In addition to training materials, the Western Mining Safety and Health Training Resource Center also provides software and tools to improve operator tracking, reporting, and risk analysis on the worksite. Working in collaboration with two leading mining schools — the Colorado School of Mines and South Dakota School of Mines and Technology — we are working to create the next generation of intelligent safety management systems, using new user interfaces, machine learning algorithms, and risk mitigation strategies to improve health and safety outcomes on the worksite.

New products include Small Mine Activities Reporting Tool (SMART), a mobile tracking and reporting app, and the Leading Indicators of Injury Spreadsheet, a data product developed using machine learning technologies with operator reporting data. Both products are available for digital download below. Check back soon as we continue to expand our data product offerings!
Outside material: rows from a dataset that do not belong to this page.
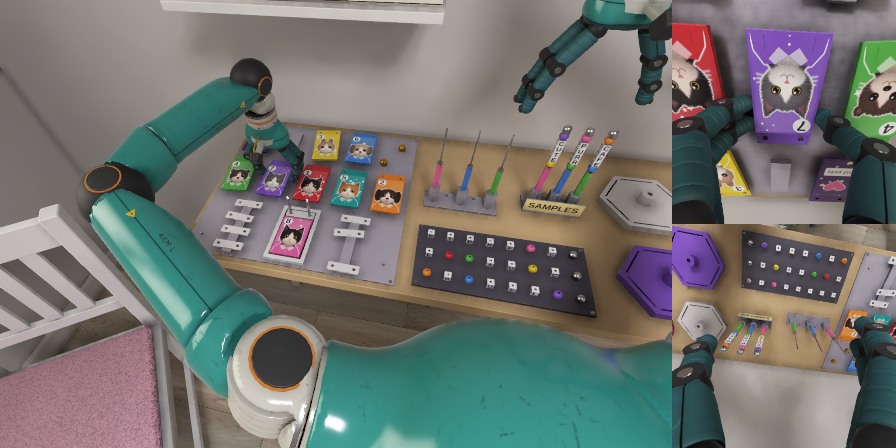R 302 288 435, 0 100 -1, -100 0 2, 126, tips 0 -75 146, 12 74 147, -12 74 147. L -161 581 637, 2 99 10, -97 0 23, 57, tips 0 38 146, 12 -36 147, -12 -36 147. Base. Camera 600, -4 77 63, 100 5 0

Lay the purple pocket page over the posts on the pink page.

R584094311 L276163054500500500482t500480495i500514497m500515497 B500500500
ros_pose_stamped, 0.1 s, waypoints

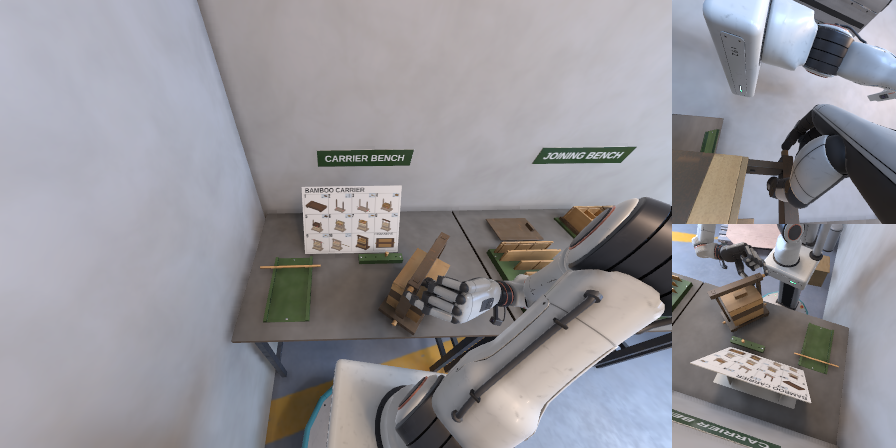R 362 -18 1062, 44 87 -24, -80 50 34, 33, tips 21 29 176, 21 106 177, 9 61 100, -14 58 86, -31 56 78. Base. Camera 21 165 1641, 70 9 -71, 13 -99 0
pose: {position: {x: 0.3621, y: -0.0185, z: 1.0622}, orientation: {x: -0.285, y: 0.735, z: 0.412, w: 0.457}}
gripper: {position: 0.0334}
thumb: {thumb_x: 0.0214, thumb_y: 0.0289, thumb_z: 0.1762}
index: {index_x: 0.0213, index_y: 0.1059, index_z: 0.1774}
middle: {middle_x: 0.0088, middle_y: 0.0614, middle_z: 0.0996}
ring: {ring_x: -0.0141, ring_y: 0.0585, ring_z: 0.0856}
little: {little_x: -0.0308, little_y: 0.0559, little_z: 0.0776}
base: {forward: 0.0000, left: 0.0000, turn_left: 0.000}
The Small Mine Activities Reporting Tool (SMART) app helps operators track, assess, and improve their health and safety trajectory while maintaining compliance with 30 CFR Parts 46, 48, and 50.

Key features include tracking and reporting of hours worked, improved record-keeping and reporting for maintenance, incidents, and injuries, and compliance reporting for mine openings and closures. Helpful workflows, tutorials, and FAQs are provided to walk users through these processes.

SMART includes several break-out panels:

  1. Repairs Tracker: Logs and tracks repair progress
  2. Citations Tracker: Tracks fines charged to operators
  3. State Regulations: Logs state-specific reporting
  4. Activity History: Tracks all operators interaction
Two miners using SMART app

Between April and December 2022, testing was conducted with multiple small and mid-sized operators under Parts 46 and 48. The feedback from this cohort was extremely positive, particularly regarding the app's integrated record-keeping and analytics features. The app is now available in early access form at the links below.

SMART app screen examples


Quick Facts: SMART

Media Type Mobile App
Primary Authors Leonard Brown, Justin Felker, Ngan Pham
Training Topics MSHA Compliance,
Reporting Requirements,
State Regulations
Primary Sectors All Sectors
Activity Time Variable: Everyday Use
Requirements Apple (iPhone X or later) or Android (Version 8 or later)
Train-the-Trainer? Yes (Recommended)
Customizable? Yes
Downloads Apple Store (iOS),
Google Play (Android),
Trainer Manual, 30 pages (Coming Soon)

Leading Indicators of Injury

Although steady progress has been made to improve worker safety, companies struggle to identify health risks and avoid conditions giving rise to hazards. To address this challenge, we are looking at leading indicators, which are specific behaviors or conditions that can predict when a hazard may be present. These could be certain worker behaviors, work area states, equipment types, or other conditions to be determined.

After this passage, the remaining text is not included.